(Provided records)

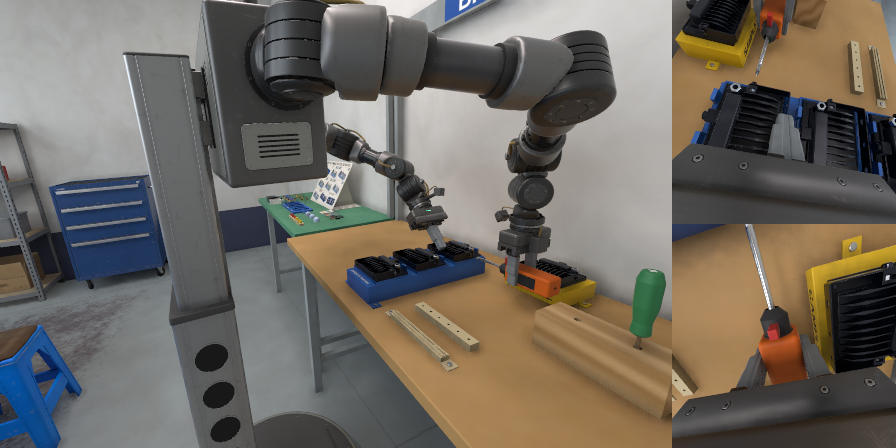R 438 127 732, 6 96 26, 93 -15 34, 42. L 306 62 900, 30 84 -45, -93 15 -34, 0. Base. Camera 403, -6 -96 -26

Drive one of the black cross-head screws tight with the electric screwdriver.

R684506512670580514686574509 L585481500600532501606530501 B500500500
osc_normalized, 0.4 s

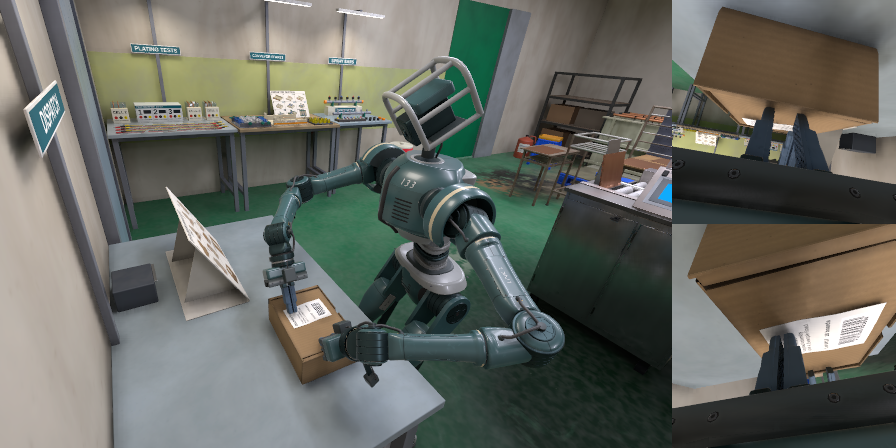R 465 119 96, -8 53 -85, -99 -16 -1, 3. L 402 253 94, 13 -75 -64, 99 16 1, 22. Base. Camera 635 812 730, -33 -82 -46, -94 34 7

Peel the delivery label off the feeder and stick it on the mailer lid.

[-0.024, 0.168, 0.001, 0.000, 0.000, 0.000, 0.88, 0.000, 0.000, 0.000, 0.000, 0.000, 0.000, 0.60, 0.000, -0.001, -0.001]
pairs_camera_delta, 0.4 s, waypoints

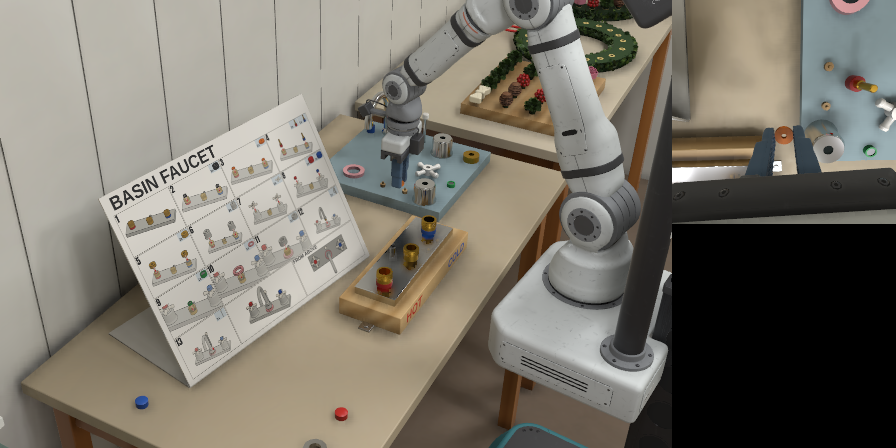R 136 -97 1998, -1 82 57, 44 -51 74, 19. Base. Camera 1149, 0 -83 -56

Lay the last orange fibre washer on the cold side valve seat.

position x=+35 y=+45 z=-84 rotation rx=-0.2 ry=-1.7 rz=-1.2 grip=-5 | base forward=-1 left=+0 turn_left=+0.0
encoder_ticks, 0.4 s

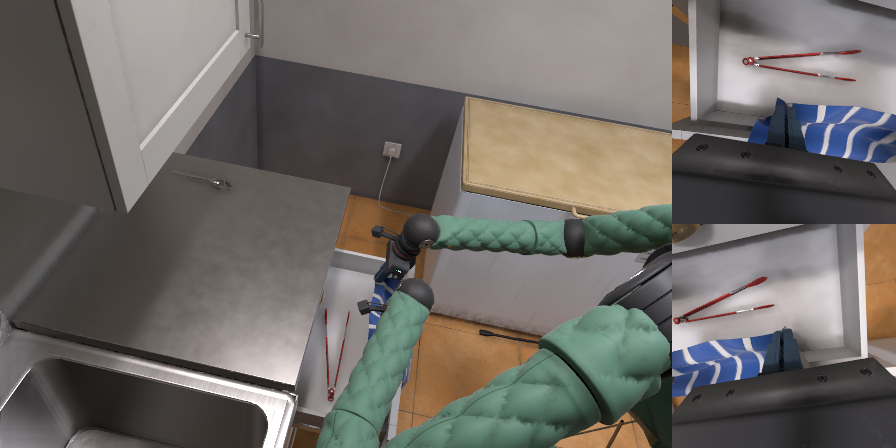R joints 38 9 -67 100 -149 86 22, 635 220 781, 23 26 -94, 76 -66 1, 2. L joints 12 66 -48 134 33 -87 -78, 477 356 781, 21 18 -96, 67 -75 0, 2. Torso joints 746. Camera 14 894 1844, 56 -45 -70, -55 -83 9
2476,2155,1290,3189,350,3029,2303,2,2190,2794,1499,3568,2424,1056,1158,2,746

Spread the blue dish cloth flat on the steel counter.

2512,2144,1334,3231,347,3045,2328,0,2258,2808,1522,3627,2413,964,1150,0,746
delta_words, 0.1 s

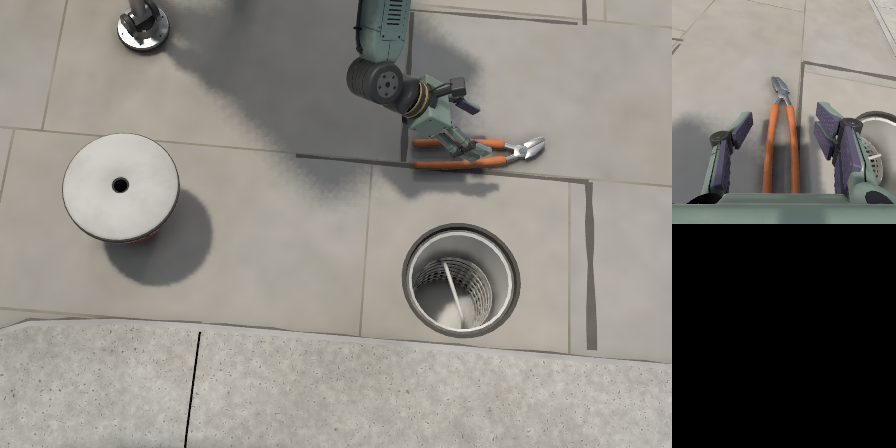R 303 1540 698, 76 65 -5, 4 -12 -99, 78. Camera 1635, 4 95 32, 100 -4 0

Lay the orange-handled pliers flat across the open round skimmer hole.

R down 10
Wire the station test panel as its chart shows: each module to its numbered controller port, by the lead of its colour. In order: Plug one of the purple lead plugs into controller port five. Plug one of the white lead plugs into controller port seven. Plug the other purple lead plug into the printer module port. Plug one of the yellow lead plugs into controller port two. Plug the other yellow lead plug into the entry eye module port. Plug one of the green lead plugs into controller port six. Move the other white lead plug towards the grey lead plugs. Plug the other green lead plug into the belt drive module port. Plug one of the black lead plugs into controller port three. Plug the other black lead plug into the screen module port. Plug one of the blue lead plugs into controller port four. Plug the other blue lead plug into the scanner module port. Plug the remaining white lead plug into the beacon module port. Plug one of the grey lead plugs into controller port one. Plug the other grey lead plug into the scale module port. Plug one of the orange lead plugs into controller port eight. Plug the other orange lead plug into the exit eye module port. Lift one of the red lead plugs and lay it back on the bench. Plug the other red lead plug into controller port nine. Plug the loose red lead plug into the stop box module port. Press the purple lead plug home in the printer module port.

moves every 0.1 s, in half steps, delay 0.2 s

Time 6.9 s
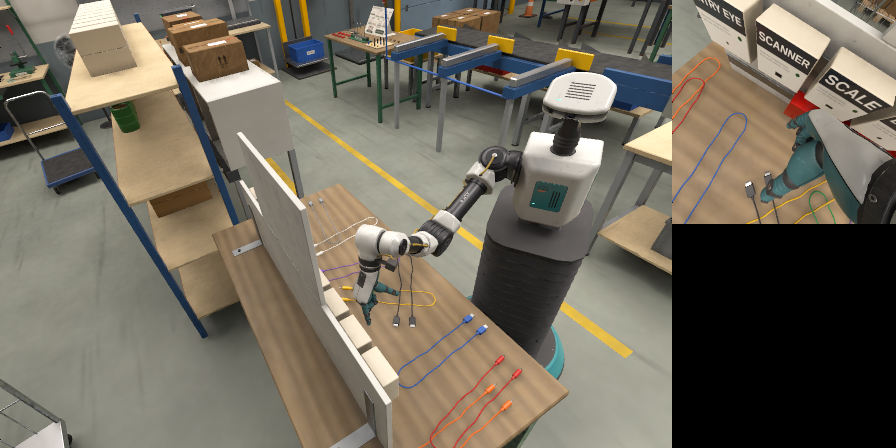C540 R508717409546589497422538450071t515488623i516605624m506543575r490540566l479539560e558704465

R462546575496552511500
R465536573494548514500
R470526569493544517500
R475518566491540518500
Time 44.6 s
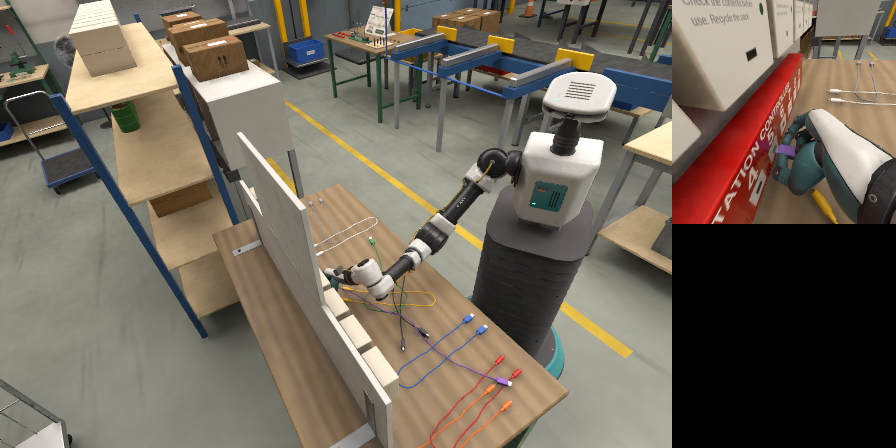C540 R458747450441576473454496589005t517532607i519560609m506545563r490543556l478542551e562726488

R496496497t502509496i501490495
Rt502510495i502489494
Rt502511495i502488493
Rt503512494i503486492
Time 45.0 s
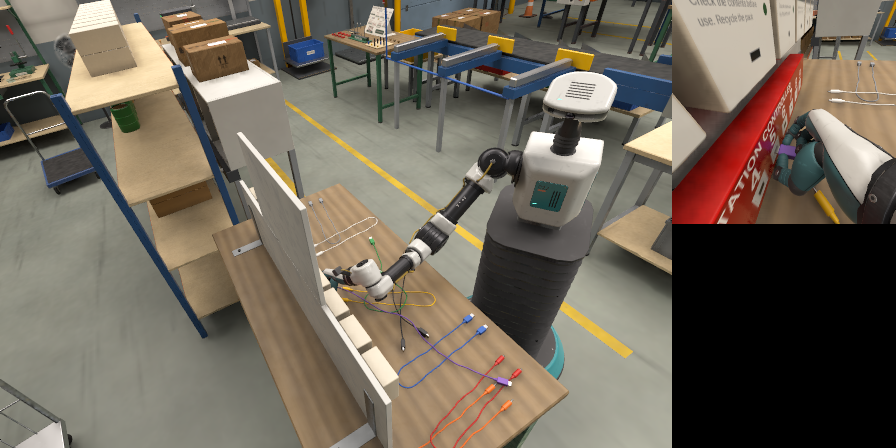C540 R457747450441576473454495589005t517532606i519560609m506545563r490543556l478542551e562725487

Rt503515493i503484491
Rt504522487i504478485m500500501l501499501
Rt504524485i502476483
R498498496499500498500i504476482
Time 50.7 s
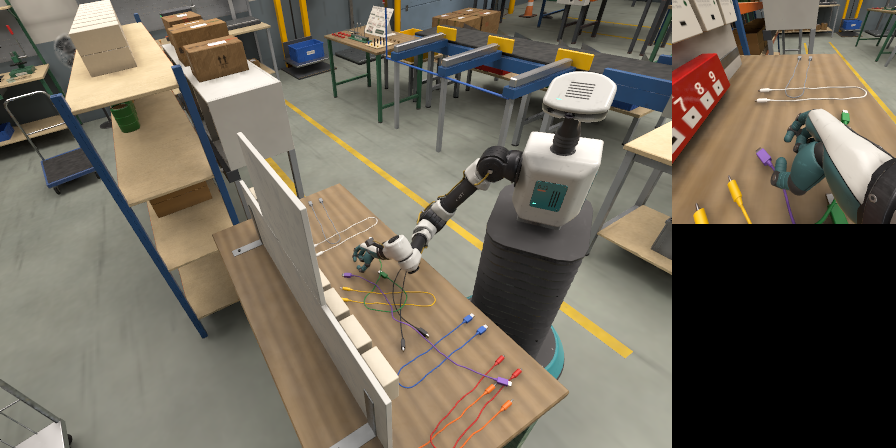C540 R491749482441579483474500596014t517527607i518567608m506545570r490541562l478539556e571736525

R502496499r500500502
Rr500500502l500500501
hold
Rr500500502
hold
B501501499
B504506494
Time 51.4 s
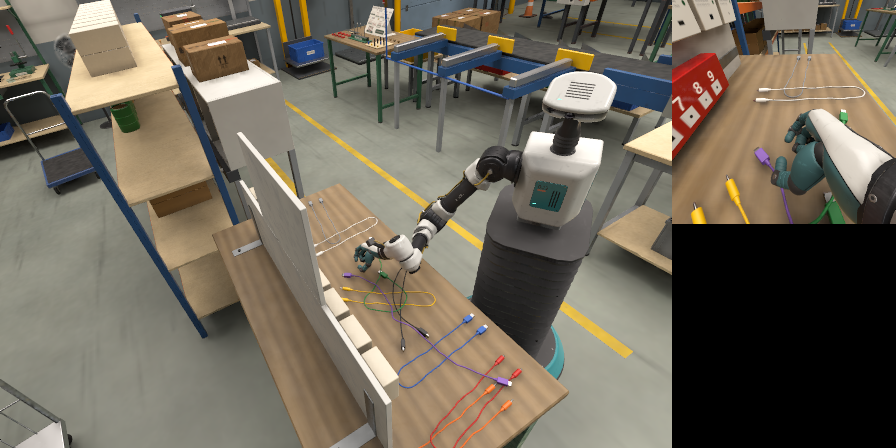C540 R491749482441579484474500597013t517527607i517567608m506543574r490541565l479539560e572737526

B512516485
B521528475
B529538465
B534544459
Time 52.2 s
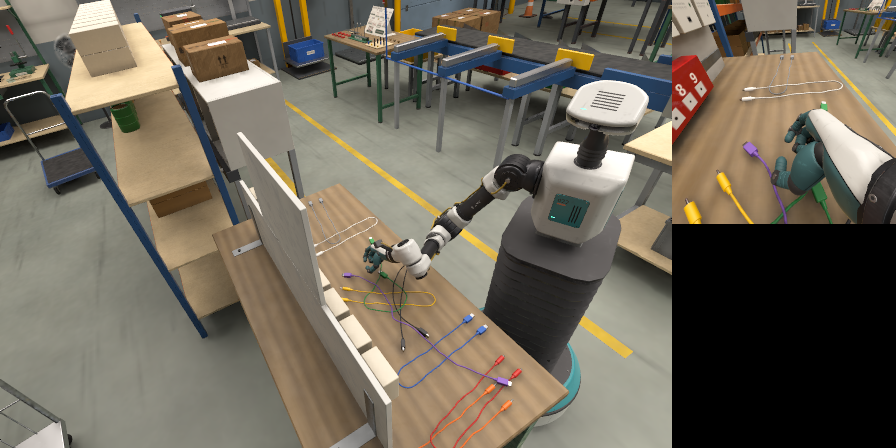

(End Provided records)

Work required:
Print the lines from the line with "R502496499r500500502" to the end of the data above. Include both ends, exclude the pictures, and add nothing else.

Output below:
R502496499r500500502
Rr500500502l500500501
hold
Rr500500502
hold
B501501499
B504506494
Time 51.4 s
C540 R491749482441579484474500597013t517527607i517567608m506543574r490541565l479539560e572737526

B512516485
B521528475
B529538465
B534544459
Time 52.2 s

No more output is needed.